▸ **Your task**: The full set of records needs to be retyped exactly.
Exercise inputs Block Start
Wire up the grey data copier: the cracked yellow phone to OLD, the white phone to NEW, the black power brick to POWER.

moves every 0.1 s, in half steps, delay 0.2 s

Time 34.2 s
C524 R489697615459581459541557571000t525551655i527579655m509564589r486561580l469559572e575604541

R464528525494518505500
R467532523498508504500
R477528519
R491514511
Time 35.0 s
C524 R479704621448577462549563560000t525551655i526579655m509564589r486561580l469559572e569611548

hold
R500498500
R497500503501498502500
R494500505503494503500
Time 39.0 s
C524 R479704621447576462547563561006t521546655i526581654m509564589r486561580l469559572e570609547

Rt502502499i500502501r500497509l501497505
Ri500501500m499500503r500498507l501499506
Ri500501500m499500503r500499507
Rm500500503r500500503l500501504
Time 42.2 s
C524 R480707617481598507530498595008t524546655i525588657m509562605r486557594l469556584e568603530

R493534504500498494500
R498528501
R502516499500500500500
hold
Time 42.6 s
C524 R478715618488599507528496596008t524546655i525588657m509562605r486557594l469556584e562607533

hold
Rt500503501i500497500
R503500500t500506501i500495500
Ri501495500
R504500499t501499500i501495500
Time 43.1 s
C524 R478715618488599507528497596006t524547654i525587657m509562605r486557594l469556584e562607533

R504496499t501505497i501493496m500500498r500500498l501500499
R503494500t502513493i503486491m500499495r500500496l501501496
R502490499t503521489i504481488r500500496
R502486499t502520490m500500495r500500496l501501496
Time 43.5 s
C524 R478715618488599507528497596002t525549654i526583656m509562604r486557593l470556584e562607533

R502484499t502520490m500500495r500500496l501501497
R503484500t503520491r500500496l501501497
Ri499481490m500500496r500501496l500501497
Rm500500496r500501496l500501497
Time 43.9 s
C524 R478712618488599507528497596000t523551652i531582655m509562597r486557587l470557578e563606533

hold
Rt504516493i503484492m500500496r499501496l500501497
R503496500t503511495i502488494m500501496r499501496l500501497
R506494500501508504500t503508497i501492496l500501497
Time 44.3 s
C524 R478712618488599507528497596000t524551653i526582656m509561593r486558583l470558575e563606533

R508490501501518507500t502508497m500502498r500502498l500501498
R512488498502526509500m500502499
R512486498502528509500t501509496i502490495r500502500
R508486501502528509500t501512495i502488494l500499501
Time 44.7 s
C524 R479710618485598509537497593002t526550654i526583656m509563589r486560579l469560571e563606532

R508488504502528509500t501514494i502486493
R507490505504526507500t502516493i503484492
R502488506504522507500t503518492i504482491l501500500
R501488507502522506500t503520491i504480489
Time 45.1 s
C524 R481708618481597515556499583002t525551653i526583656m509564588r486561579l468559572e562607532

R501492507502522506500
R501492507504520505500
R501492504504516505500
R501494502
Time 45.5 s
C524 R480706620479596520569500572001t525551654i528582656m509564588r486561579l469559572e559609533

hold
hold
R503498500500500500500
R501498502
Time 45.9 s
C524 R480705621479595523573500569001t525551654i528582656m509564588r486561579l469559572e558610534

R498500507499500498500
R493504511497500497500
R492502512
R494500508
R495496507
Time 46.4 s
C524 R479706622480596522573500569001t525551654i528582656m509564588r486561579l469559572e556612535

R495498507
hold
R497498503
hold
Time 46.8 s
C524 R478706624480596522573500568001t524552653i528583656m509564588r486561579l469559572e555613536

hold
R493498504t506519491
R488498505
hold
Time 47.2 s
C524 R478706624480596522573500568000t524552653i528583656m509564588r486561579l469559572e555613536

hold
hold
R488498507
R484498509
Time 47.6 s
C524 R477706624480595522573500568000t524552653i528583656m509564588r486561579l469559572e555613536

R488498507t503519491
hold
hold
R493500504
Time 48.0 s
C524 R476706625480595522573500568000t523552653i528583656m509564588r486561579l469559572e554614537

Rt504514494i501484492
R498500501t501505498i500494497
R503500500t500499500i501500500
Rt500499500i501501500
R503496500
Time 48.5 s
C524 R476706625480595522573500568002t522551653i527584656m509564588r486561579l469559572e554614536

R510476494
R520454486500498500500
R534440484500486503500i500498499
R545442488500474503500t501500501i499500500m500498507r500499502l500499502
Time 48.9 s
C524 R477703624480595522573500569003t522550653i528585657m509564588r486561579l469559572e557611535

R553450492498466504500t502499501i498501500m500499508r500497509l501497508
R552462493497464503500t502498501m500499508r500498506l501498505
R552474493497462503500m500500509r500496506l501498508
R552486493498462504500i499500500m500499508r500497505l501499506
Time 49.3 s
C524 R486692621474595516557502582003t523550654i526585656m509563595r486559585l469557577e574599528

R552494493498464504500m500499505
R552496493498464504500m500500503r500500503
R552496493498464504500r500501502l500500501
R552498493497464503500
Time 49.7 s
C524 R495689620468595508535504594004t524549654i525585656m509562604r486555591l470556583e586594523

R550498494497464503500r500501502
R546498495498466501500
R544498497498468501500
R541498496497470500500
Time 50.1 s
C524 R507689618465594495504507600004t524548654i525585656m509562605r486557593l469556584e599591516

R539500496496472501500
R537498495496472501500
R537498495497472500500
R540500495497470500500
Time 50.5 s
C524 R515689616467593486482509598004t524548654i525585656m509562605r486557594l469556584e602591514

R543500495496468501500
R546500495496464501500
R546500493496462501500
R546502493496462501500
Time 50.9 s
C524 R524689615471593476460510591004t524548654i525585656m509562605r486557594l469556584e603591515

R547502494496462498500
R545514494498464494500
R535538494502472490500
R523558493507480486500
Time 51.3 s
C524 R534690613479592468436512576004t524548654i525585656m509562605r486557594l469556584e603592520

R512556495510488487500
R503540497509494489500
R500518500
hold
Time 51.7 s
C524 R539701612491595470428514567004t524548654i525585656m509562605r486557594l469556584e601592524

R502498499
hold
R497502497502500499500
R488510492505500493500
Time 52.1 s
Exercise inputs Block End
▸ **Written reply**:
Wire up the grey data copier: the cracked yellow phone to OLD, the white phone to NEW, the black power brick to POWER.

moves every 0.1 s, in half steps, delay 0.2 s

Time 34.2 s
C524 R489697615459581459541557571000t525551655i527579655m509564589r486561580l469559572e575604541

R464528525494518505500
R467532523498508504500
R477528519
R491514511
Time 35.0 s
C524 R479704621448577462549563560000t525551655i526579655m509564589r486561580l469559572e569611548

hold
R500498500
R497500503501498502500
R494500505503494503500
Time 39.0 s
C524 R479704621447576462547563561006t521546655i526581654m509564589r486561580l469559572e570609547

Rt502502499i500502501r500497509l501497505
Ri500501500m499500503r500498507l501499506
Ri500501500m499500503r500499507
Rm500500503r500500503l500501504
Time 42.2 s
C524 R480707617481598507530498595008t524546655i525588657m509562605r486557594l469556584e568603530

R493534504500498494500
R498528501
R502516499500500500500
hold
Time 42.6 s
C524 R478715618488599507528496596008t524546655i525588657m509562605r486557594l469556584e562607533

hold
Rt500503501i500497500
R503500500t500506501i500495500
Ri501495500
R504500499t501499500i501495500
Time 43.1 s
C524 R478715618488599507528497596006t524547654i525587657m509562605r486557594l469556584e562607533

R504496499t501505497i501493496m500500498r500500498l501500499
R503494500t502513493i503486491m500499495r500500496l501501496
R502490499t503521489i504481488r500500496
R502486499t502520490m500500495r500500496l501501496
Time 43.5 s
C524 R478715618488599507528497596002t525549654i526583656m509562604r486557593l470556584e562607533

R502484499t502520490m500500495r500500496l501501497
R503484500t503520491r500500496l501501497
Ri499481490m500500496r500501496l500501497
Rm500500496r500501496l500501497
Time 43.9 s
C524 R478712618488599507528497596000t523551652i531582655m509562597r486557587l470557578e563606533

hold
Rt504516493i503484492m500500496r499501496l500501497
R503496500t503511495i502488494m500501496r499501496l500501497
R506494500501508504500t503508497i501492496l500501497
Time 44.3 s
C524 R478712618488599507528497596000t524551653i526582656m509561593r486558583l470558575e563606533

R508490501501518507500t502508497m500502498r500502498l500501498
R512488498502526509500m500502499
R512486498502528509500t501509496i502490495r500502500
R508486501502528509500t501512495i502488494l500499501
Time 44.7 s
C524 R479710618485598509537497593002t526550654i526583656m509563589r486560579l469560571e563606532

R508488504502528509500t501514494i502486493
R507490505504526507500t502516493i503484492
R502488506504522507500t503518492i504482491l501500500
R501488507502522506500t503520491i504480489
Time 45.1 s
C524 R481708618481597515556499583002t525551653i526583656m509564588r486561579l468559572e562607532

R501492507502522506500
R501492507504520505500
R501492504504516505500
R501494502
Time 45.5 s
C524 R480706620479596520569500572001t525551654i528582656m509564588r486561579l469559572e559609533

hold
hold
R503498500500500500500
R501498502
Time 45.9 s
C524 R480705621479595523573500569001t525551654i528582656m509564588r486561579l469559572e558610534

R498500507499500498500
R493504511497500497500
R492502512
R494500508
R495496507
Time 46.4 s
C524 R479706622480596522573500569001t525551654i528582656m509564588r486561579l469559572e556612535

R495498507
hold
R497498503
hold
Time 46.8 s
C524 R478706624480596522573500568001t524552653i528583656m509564588r486561579l469559572e555613536

hold
R493498504t506519491
R488498505
hold
Time 47.2 s
C524 R478706624480596522573500568000t524552653i528583656m509564588r486561579l469559572e555613536

hold
hold
R488498507
R484498509
Time 47.6 s
C524 R477706624480595522573500568000t524552653i528583656m509564588r486561579l469559572e555613536

R488498507t503519491
hold
hold
R493500504
Time 48.0 s
C524 R476706625480595522573500568000t523552653i528583656m509564588r486561579l469559572e554614537

Rt504514494i501484492
R498500501t501505498i500494497
R503500500t500499500i501500500
Rt500499500i501501500
R503496500
Time 48.5 s
C524 R476706625480595522573500568002t522551653i527584656m509564588r486561579l469559572e554614536

R510476494
R520454486500498500500
R534440484500486503500i500498499
R545442488500474503500t501500501i499500500m500498507r500499502l500499502
Time 48.9 s
C524 R477703624480595522573500569003t522550653i528585657m509564588r486561579l469559572e557611535

R553450492498466504500t502499501i498501500m500499508r500497509l501497508
R552462493497464503500t502498501m500499508r500498506l501498505
R552474493497462503500m500500509r500496506l501498508
R552486493498462504500i499500500m500499508r500497505l501499506
Time 49.3 s
C524 R486692621474595516557502582003t523550654i526585656m509563595r486559585l469557577e574599528

R552494493498464504500m500499505
R552496493498464504500m500500503r500500503
R552496493498464504500r500501502l500500501
R552498493497464503500
Time 49.7 s
C524 R495689620468595508535504594004t524549654i525585656m509562604r486555591l470556583e586594523

R550498494497464503500r500501502
R546498495498466501500
R544498497498468501500
R541498496497470500500
Time 50.1 s
C524 R507689618465594495504507600004t524548654i525585656m509562605r486557593l469556584e599591516

R539500496496472501500
R537498495496472501500
R537498495497472500500
R540500495497470500500
Time 50.5 s
C524 R515689616467593486482509598004t524548654i525585656m509562605r486557594l469556584e602591514

R543500495496468501500
R546500495496464501500
R546500493496462501500
R546502493496462501500
Time 50.9 s
C524 R524689615471593476460510591004t524548654i525585656m509562605r486557594l469556584e603591515

R547502494496462498500
R545514494498464494500
R535538494502472490500
R523558493507480486500
Time 51.3 s
C524 R534690613479592468436512576004t524548654i525585656m509562605r486557594l469556584e603592520

R512556495510488487500
R503540497509494489500
R500518500
hold
Time 51.7 s
C524 R539701612491595470428514567004t524548654i525585656m509562605r486557594l469556584e601592524

R502498499
hold
R497502497502500499500
R488510492505500493500
Time 52.1 s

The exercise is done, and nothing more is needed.